Le projet de constitution européenne et les négociations relatives à l’adhésion de la Turquie à l’Union Européenne revêtent une importance primordiale pour l’avenir de la France. Pourquoi alors refuser aux adhérents de l’UMP le droit de débattre et de choisir librement quelle Europe ils souhaitent et avec qui ils entendent la construire ? Le débat tant espéré par tous n’aura pas lieu au sein de l’UMP. Le choix entre deux conceptions de l’Europe ne fera l’objet d’aucune discussion. L’option qui reste est celle de dire OUI ou NON au projet fédéral ; les défenseurs de l’Europe confédérale, celle du général de Gaulle, n’ont aucun droit.

Le constat est amer. Une fois de plus, malgré des promesses solennelles, l’UMP écarte les militants du débat et du choix démocratique. Une messe aura bien lieu le 6 mars, mais elle ne sera que la rediffusion de celle du 9 mai 2004.

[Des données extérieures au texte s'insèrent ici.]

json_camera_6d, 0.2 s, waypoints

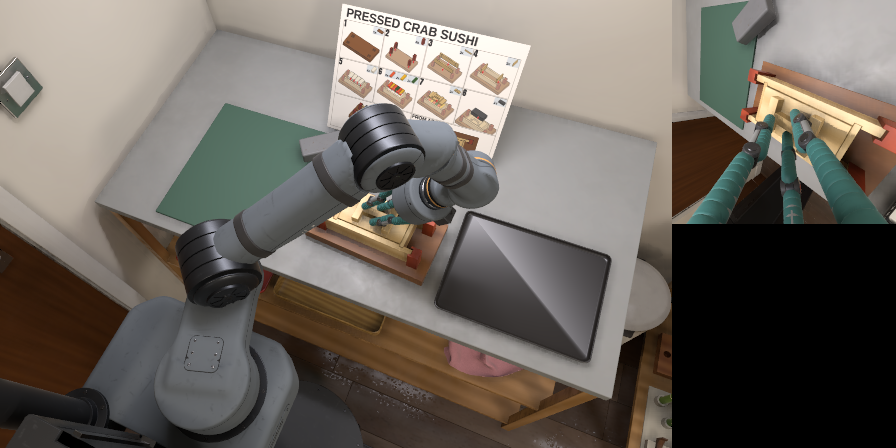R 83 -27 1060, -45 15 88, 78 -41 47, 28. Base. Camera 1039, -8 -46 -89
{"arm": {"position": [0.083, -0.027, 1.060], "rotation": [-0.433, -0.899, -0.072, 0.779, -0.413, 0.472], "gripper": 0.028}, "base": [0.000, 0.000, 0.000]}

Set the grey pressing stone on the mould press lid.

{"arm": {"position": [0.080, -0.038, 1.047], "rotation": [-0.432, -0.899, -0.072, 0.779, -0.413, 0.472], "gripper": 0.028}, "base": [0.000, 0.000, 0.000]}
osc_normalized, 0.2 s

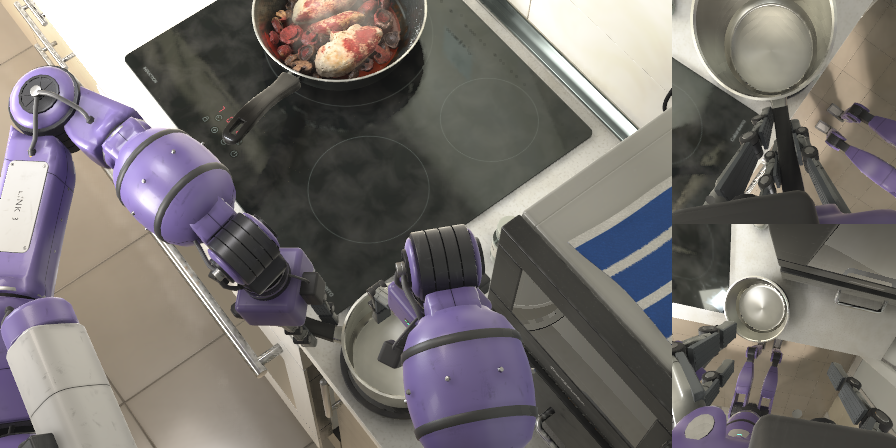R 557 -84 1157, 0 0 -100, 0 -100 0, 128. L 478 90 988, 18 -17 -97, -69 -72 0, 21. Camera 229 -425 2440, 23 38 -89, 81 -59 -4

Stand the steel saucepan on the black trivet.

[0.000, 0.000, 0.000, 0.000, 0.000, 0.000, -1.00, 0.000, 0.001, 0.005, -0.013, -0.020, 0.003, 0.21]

Est-ce à dire que la « désignation » du futur candidat à l’Elysée en 2007 est plus importante que la perte de la souveraineté de la France ? IL semble que oui. Les débats sont nombreux : la jet set politique reprend du service sans se rendre compte que les Français s’en amusent et que les militants s’en offusquent. A trente mois des échéances, chacun peut constater que l’instauration du quinquennat a été et restera une blessure profonde à notre constitution. Rappelons néanmoins que, conformément aux fondamentaux de la Ve république, l’élection présidentielle doit rester un moment privilégié de la vie politique et démocratique de la France : la rencontre d’une conscience (celle du candidat) et d’une confiance (celle du peuple).

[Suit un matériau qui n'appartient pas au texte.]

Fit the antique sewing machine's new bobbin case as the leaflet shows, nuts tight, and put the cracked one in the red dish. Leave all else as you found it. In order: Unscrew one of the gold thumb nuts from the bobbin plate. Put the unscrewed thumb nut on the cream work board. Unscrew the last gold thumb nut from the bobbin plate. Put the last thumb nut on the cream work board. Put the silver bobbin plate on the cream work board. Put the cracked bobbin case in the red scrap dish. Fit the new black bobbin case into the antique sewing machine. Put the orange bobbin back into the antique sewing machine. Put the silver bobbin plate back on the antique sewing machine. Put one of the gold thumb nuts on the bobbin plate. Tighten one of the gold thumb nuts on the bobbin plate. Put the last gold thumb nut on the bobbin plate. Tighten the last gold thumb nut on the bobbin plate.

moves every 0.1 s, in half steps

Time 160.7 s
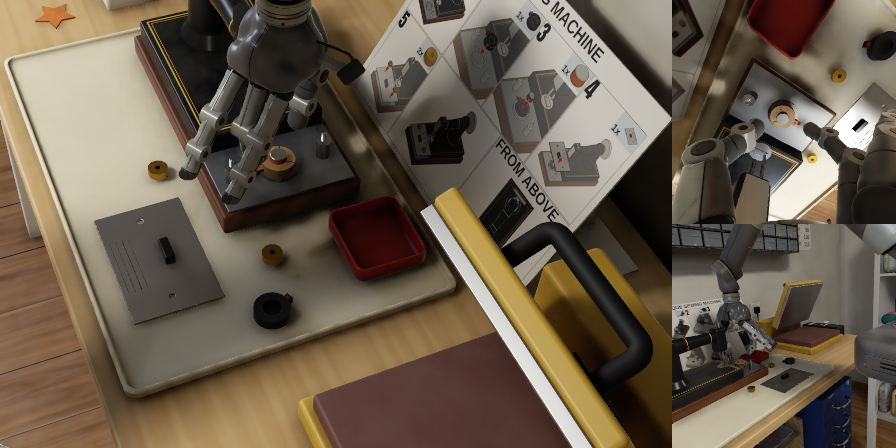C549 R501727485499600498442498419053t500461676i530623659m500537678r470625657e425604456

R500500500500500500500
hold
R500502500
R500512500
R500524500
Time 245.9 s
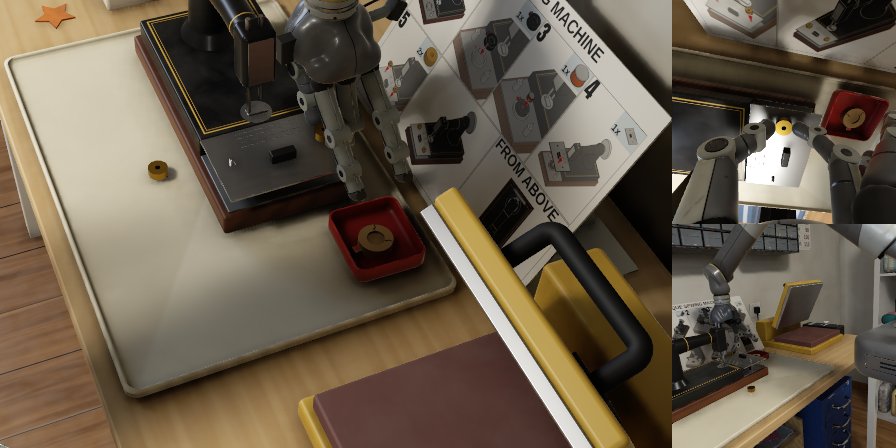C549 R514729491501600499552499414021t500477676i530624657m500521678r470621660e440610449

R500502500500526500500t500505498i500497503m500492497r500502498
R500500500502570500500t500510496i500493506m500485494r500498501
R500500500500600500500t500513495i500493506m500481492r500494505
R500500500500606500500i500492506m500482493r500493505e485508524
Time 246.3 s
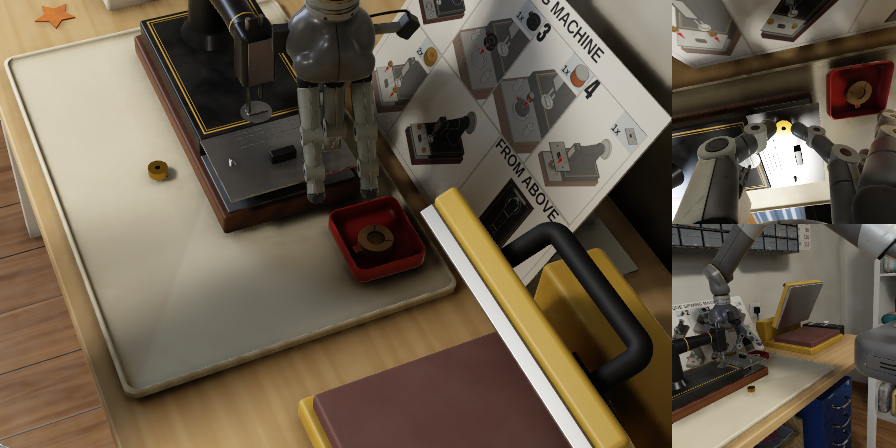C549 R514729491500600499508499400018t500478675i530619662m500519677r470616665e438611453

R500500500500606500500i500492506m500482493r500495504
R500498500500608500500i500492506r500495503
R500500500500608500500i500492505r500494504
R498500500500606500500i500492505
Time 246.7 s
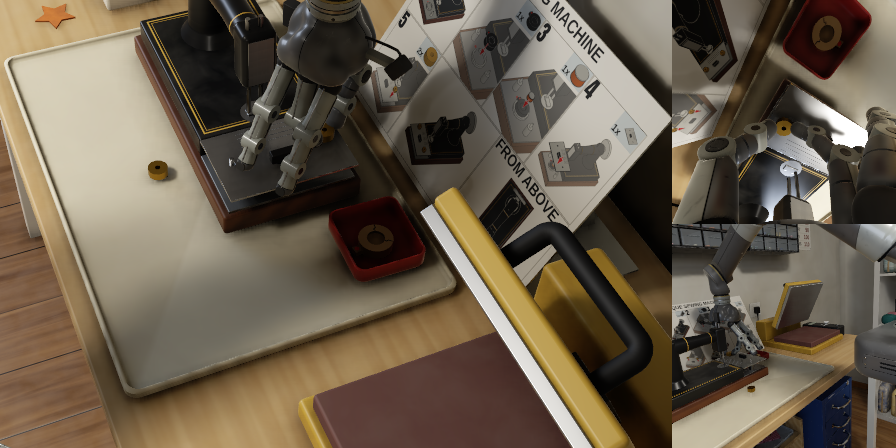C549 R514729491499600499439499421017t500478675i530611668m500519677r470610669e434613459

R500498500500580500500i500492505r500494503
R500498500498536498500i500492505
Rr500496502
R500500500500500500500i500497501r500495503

Mais revenons à l’Europe pour évoquer en quelques mots l’ « affaire Balladur » qu’on peut résumer ainsi : le Parlement français doit-il donner son avis sur les grandes orientations de l’Europe ? Est-ce mettre en péril les équilibres de nos institutions et en cause les prérogatives du Président de la République que de connaître les avis et motivations de la représentation nationale ? 75% des lois discutées et votées par nos parlementaires nationaux sont liées étroitement aux décisions de Bruxelles. Dans ces conditions, n’est-il pas mesquin d’identifier les affaires européennes comme partie intégrante des affaires étrangères ? La vie politique hexagonale est si étroitement liée à l’Europe qu’il devient naturel que le Parlement débatte de ce qui se trame dans les allées du pouvoir européen de plus en plus envahissant.

Face à cette vie dissolue de l’UMP, les gaullistes de conviction se posent la question qui brûle sur toutes les lèvres. Un gaulliste a-t-il encore sa place à l’UMP ? Je le reconnais ; chaque matin, en me rasant, je doute, j’ai envie de claquer la porte mais je résiste, je me console car je ne suis pas le seul. Dans le sillage de Nicolas Dupont-Aignan, je m’accroche, je survis, j’espère … Mais il y a une limite que le Président et la Direction de l’UMP ne doivent pas franchir : demander aux gaullistes de renoncer à leur engagement de toujours pour l’indépendance de la France.